My husband and I also had been having a very stressful time caring for my mother in law who was suffering from dementia.
I understand what you and your family are going through right now, together you will give each other strength and comfort to get through this, and you have your little newborn to give you all so much joy. Your dad will always be with you. You and your brother are a part of him.
Take care.

I’m sorry to post on an old thread, and I hope I don’t cause anyone in it to unwillingly go over painful memories. I found out today that my Dad, who died on Tuesday, was killed by a massive heart attack. He lived overseas and so I wasn’t with him at the time, but it is a small comfort to hear how quickly it can be all over.

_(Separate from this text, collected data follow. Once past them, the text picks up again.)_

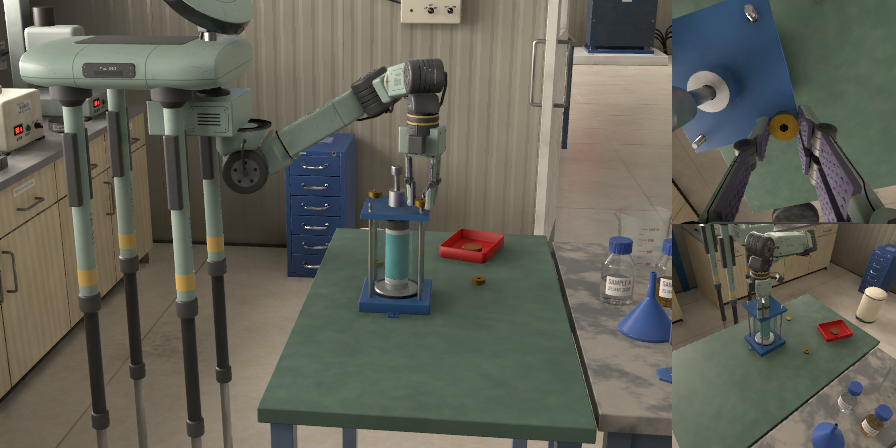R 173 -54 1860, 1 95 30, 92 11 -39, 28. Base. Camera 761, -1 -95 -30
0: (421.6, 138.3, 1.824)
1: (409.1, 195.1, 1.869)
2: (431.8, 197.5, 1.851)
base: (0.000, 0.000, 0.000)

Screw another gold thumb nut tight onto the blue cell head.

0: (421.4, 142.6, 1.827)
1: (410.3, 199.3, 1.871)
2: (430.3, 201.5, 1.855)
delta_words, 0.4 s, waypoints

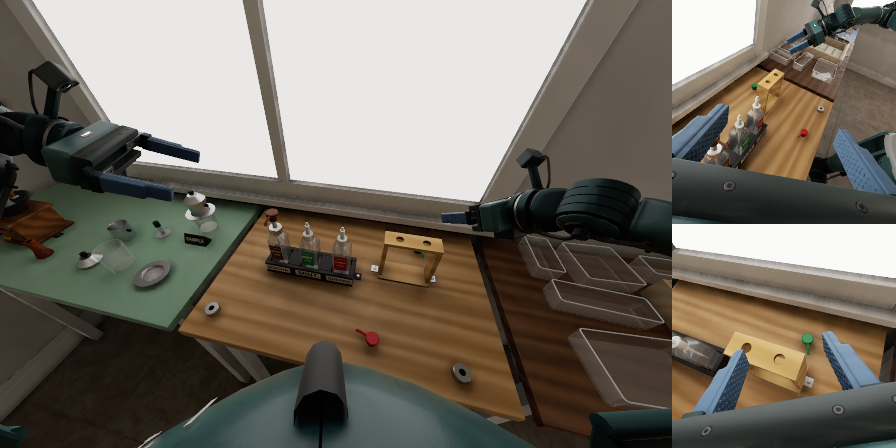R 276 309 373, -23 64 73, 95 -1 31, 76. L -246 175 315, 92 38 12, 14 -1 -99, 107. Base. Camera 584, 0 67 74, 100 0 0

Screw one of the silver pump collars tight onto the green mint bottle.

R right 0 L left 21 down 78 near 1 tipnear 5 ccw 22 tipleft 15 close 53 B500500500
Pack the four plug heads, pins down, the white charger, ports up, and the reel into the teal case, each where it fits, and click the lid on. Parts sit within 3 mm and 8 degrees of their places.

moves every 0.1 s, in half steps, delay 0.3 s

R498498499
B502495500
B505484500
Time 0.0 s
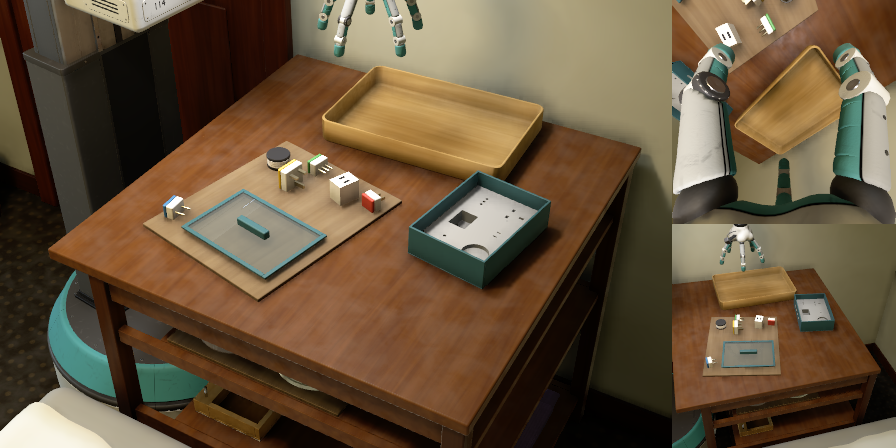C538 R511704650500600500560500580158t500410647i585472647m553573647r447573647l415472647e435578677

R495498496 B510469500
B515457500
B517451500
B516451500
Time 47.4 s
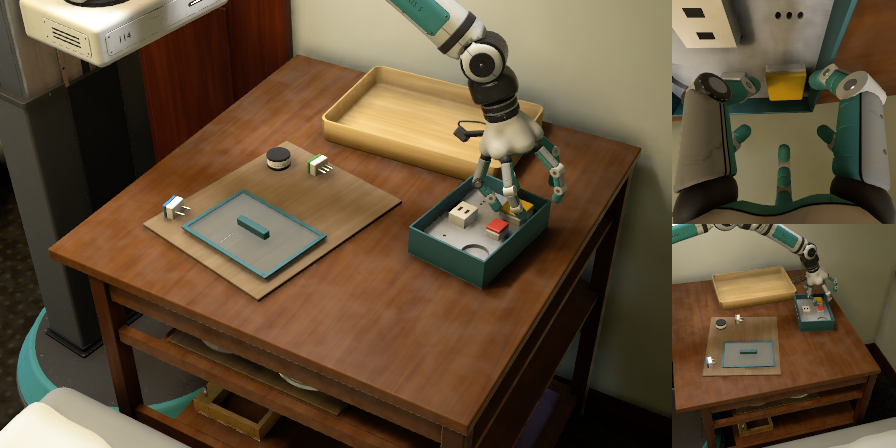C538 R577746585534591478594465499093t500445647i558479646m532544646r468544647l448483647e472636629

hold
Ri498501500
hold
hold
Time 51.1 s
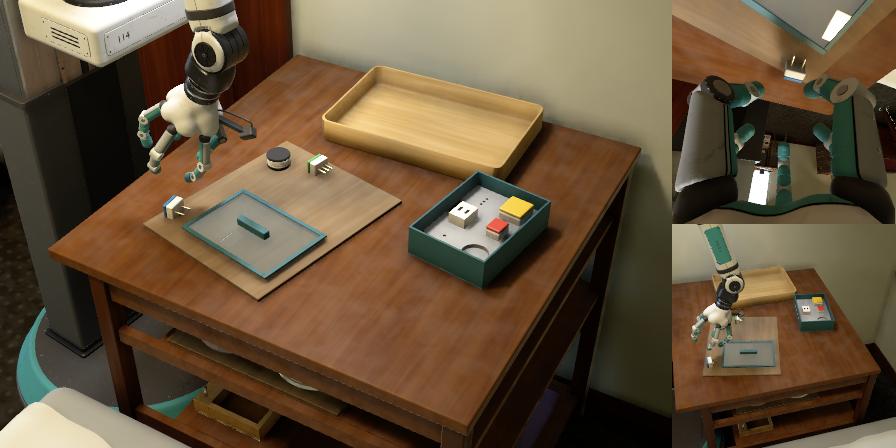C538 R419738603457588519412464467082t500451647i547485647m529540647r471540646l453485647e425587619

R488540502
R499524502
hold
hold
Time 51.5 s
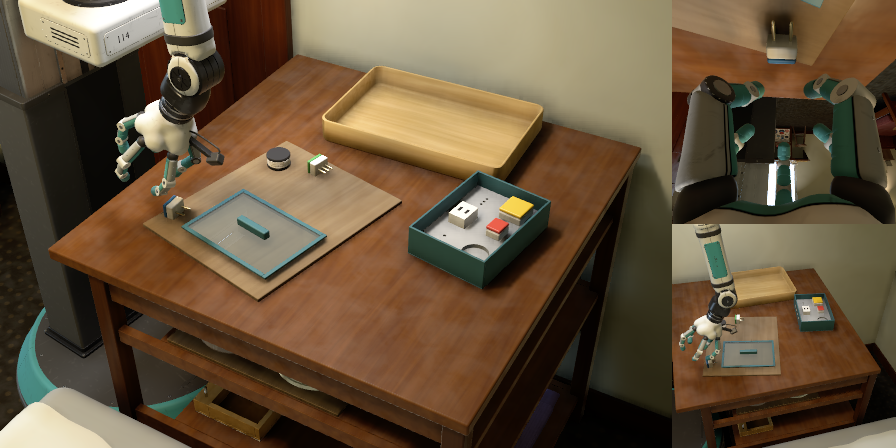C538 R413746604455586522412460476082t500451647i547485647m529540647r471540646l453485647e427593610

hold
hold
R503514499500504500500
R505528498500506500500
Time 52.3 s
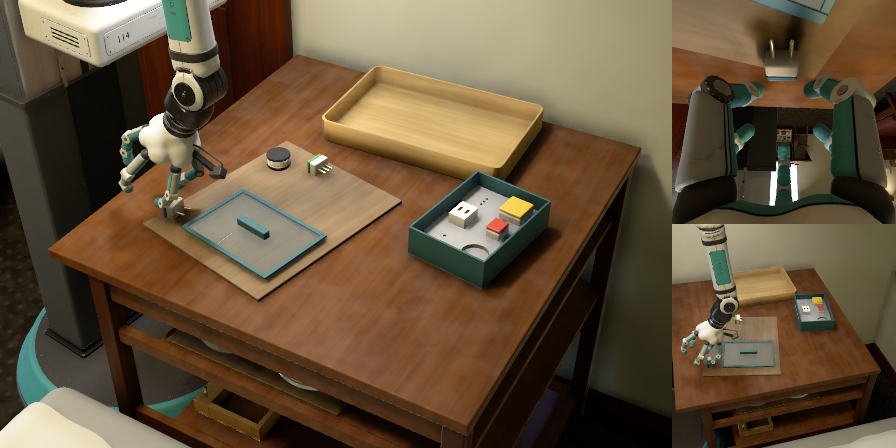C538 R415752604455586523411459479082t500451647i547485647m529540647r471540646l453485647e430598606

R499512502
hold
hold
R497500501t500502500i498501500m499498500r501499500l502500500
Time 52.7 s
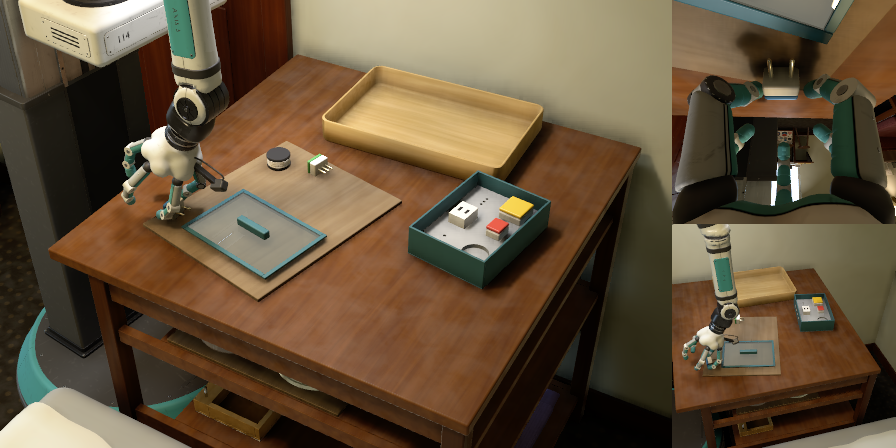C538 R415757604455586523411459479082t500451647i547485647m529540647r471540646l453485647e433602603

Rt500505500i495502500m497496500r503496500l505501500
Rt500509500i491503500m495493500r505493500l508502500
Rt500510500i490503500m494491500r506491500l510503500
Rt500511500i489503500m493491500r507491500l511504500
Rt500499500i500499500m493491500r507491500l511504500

He had no prior history of heart problems, had normal cholesterol and was fit and well for his age (77). It seemed to strike so out the blue. We suspect now the shoulder pain which he assumed was related to his arthritis may have been a symptom earlier that day. He carried on with his normal day, and then as far as we know, pretty much dropped dead. My step mother found him possibly ten minutes or so after it could have happened, and he was flat on his back, already gone. No effort to brake his fall or clutch at his chest or anything to indicate he knew what was coming.

I didn’t understand how we could have had no warning, how we were unaware he was at risk, but seems other have had similar experiences.

I guess 77 sounds like a reasonable innings, but he was so fit, healthy and full of life, it doesn’t feel it right now.